The multimodel mean perspective, however, masks considerable spread in individual models’ circulation projections. Spread resulting from differences in temperature trends is separated from differences in the circulation response to a given temperature change; both contribute equally to uncertainty in future circulation trends. Spread in temperature trends is most associated with differences in polar stratospheric temperatures, and could be narrowed by reducing uncertainty in future ozone changes. Differences in tropical temperatures are also important, and arise from both uncertainty in future emissions and differences in models’ climate sensitivity. Differences in climate sensitivity, however, only matter significantly in a high emissions future. Even if temperature trends were known, however, differences in the dynamical response to temperature changes must be addressed to substantially narrow spread in circulation projections.

Corresponding author address: Edwin P. Gerber, Courant Institute of Mathematical Sciences, 251 Mercer Street, New York, NY 10012. E-mail: gerber@cims.nyu.edu

1. Introduction

Significant trends in the atmospheric circulation have been observed in the Southern Hemisphere during austral summer in recent decades (e.g., Thompson et al. 2011). The extratropical jet, or jet stream, has shifted poleward (Marshall 2003), accompanied by an expansion of the Hadley cell (Seidel and Randel 2007) and a redistribution of precipitation associated with the shift in the subtropical dry zone and storm track (Kang et al. 2011). Measurements of passive tracers in the Southern Ocean suggest increased ventilation of deep water, the expected oceanic response to an increased wind stress over the Southern Ocean associated with the jet shift (Waugh et al. 2013).

The poleward shift of jet stream and Hadley cell in austral summer have been attributed chiefly to the impact of stratospheric ozone loss (e.g., Polvani et al. 2011). The Antarctic ozone hole forms each spring, with peak depletion observed in October (Farman et al. 1985). The loss of ozone leads to anomalous cooling, appearing first in the upper stratosphere where radiative time scales are comparatively faster and descending to the tropopause by November and December. Thompson and Solomon (2002) show that this cooling and the associated fall in geopotential height in the stratosphere leads to a drop in tropospheric height over the pole in December: a poleward shift in the jet stream. A modeling study by Gillett and Thompson (2003) confirmed that the tropospheric response was associated with stratospheric cooling.

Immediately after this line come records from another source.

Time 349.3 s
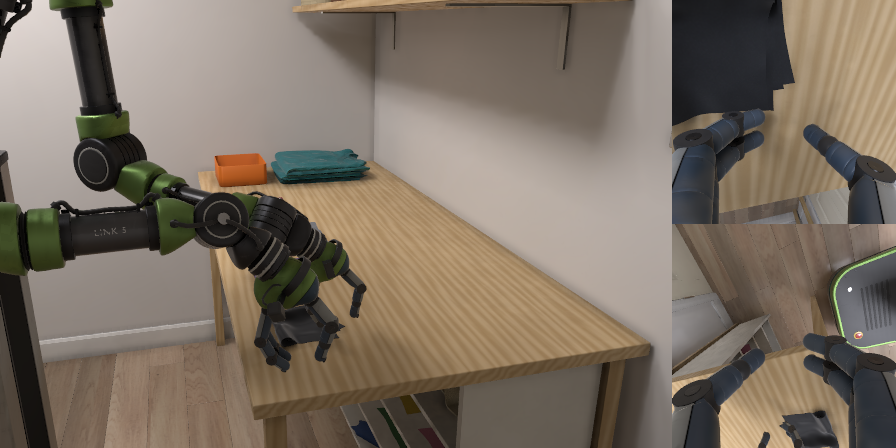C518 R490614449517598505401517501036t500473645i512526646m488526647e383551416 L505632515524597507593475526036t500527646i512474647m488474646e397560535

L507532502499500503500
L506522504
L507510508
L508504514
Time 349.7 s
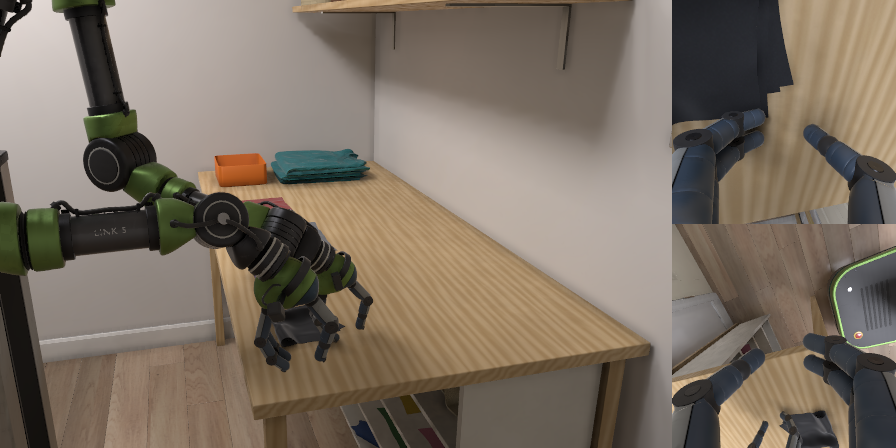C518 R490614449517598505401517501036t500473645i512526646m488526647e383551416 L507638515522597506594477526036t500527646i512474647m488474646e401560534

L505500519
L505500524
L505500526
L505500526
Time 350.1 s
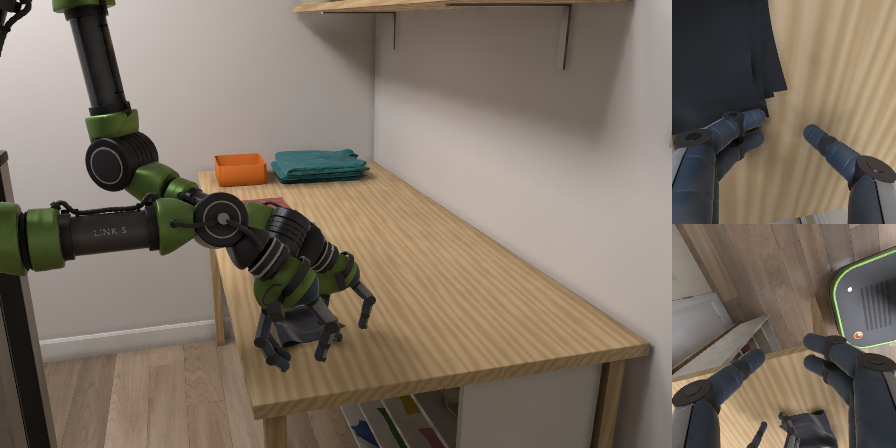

It is also known that increasing greenhouse gases tend to shift the circulation poleward (e.g., Yin 2005; Butler et al. 2010). While greenhouse gases exhibit little seasonal cycle, Kushner et al. (2001) found that the largest response of the jet in a double CO2 experiment was observed in austral summer. A growing body of evidence, however, indicates that the response of the jet stream in recent decades has been dominated by ozone. Chemistry–climate models with prognostic stratospheric chemistry to predict ozone changes (Perlwitz et al. 2008; McLandress et al. 2011), atmospheric models with prescribed ozone (Arblaster and Meehl 2006; Polvani et al. 2011), and multimodel datasets (Son et al. 2008, 2010) consistently show that ozone loss has dominated the summertime response. Based on nonlinear analysis with self-organizing maps (SOMs), Lee and Feldstein (2013) find further evidence for the dominance of ozone based on the reanalysis record.

In this study, we construct a simple framework to relate changes in the Southern Hemisphere circulation to changes in temperature in the polar stratosphere and tropical upper troposphere driven by ozone and greenhouse gases, respectively. The simple model builds on the findings of Arblaster et al. (2011) and Wilcox et al. (2012) that trends in the austral jet stream in coupled climate models are closely linked to changes in the temperature gradients in the upper troposphere and lower stratosphere. Our framework allows us to partition the response of the jet stream and Hadley cell to ozone and greenhouse gases in each individual model from phases 3 and 5 of the Coupled Model Intercomparison Project (CMIP3 and CMIP5) and Chemistry–Climate Model Validation activity 2 (CCMVal2) datasets.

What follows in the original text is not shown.